More importantly, the lock device 44 functions to hold the load applying pin 32 at an initially adjusted position immediately when the user leans against the seat back 5. Thus, the supportive force or ability provided by the tilting control springs 11 can be fixed to suit the particular user's weight as long as the user leans on the seat back 5.

On the other hand, when the user assumes a non-reclining posture again, the pawls 45a of the respective ratchet members 45 pivotally return to their original state under the action of the return springs 47. Thus, the respective ratchet gears 25c are again free to rotate.

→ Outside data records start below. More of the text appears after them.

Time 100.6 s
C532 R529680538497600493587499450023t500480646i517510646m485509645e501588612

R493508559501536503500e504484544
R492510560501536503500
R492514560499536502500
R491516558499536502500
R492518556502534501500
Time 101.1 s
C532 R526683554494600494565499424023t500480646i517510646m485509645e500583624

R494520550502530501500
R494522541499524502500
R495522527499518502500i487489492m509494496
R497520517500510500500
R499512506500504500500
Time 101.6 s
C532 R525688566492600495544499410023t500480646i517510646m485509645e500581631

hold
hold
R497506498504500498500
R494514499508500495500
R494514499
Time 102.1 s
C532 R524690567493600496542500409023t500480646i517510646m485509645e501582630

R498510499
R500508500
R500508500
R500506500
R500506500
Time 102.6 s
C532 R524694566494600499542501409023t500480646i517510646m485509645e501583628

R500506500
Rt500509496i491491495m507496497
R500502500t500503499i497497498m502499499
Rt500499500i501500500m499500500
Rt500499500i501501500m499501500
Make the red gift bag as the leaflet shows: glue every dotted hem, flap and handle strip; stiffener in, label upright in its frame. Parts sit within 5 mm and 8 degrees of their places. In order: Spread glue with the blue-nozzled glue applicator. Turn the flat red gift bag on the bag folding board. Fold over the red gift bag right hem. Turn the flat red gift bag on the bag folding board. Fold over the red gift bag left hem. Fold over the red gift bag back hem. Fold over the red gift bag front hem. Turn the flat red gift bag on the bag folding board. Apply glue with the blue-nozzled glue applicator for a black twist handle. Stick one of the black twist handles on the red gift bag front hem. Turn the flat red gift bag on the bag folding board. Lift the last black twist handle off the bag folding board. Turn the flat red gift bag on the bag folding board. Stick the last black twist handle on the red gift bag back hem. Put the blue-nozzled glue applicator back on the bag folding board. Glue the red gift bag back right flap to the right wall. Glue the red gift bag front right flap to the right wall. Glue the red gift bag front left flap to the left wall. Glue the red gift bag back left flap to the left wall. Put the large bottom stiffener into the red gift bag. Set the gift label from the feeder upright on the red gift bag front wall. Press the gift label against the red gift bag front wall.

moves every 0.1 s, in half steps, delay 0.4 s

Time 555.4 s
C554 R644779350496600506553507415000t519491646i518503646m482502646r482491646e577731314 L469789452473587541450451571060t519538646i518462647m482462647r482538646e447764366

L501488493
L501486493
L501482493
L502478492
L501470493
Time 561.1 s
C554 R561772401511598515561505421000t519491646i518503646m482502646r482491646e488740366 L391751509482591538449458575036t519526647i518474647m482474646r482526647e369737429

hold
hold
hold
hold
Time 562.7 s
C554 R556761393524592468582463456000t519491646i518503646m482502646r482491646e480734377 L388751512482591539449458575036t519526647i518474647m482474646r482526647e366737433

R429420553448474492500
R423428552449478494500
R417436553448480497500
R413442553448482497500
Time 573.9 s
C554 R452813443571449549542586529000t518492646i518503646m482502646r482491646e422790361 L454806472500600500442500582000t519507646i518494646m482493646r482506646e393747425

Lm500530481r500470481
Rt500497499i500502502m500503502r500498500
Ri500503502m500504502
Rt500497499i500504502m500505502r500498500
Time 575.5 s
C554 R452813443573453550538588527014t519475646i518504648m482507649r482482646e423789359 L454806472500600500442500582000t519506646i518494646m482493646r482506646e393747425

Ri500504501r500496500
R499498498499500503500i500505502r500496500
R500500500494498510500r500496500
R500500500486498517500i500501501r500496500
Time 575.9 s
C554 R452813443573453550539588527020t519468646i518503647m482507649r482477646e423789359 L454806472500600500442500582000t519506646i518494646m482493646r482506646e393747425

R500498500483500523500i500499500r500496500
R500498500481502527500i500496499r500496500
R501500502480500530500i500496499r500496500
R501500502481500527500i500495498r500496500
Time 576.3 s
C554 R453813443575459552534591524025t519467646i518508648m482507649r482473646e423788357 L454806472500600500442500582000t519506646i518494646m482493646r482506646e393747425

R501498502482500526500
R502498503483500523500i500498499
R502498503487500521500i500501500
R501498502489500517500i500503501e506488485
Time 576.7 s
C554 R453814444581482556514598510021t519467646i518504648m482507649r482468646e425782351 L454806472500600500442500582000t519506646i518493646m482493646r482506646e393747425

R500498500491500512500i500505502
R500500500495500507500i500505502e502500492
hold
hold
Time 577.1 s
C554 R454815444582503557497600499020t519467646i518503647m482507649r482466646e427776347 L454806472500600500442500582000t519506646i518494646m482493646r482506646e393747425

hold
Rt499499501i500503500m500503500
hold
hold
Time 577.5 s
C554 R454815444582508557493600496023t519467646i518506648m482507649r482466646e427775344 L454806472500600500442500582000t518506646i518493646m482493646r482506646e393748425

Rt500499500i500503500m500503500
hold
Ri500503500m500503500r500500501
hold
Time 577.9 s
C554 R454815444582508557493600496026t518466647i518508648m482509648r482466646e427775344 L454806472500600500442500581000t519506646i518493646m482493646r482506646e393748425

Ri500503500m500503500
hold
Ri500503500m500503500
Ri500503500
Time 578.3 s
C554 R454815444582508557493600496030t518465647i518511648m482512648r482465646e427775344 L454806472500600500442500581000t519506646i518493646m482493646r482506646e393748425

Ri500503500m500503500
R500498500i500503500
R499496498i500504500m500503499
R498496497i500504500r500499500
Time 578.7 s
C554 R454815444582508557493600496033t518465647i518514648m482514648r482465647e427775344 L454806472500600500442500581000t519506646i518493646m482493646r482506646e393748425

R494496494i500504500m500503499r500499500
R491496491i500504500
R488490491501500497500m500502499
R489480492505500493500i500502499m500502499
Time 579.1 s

As shown in FIGS. 7-9 and 12, the base 13 of the pivotal member 9 is provided with a downwardly extending stopper segment 55 which is L-shaped as viewed laterally and has a pair of engaging lips 55a spaced by a cutout 55b. The engaging lips 55a are made to engage the underside of the fixed frame 6 from below for preventing the tiltable member 9 from pivoting forwardly downward beyond a certain limit. The cutout 55b of the stopper segment 55 serves to allow rearwardly downward pivotal movement of the tiltable member 9 in relation to the chair leg post 2.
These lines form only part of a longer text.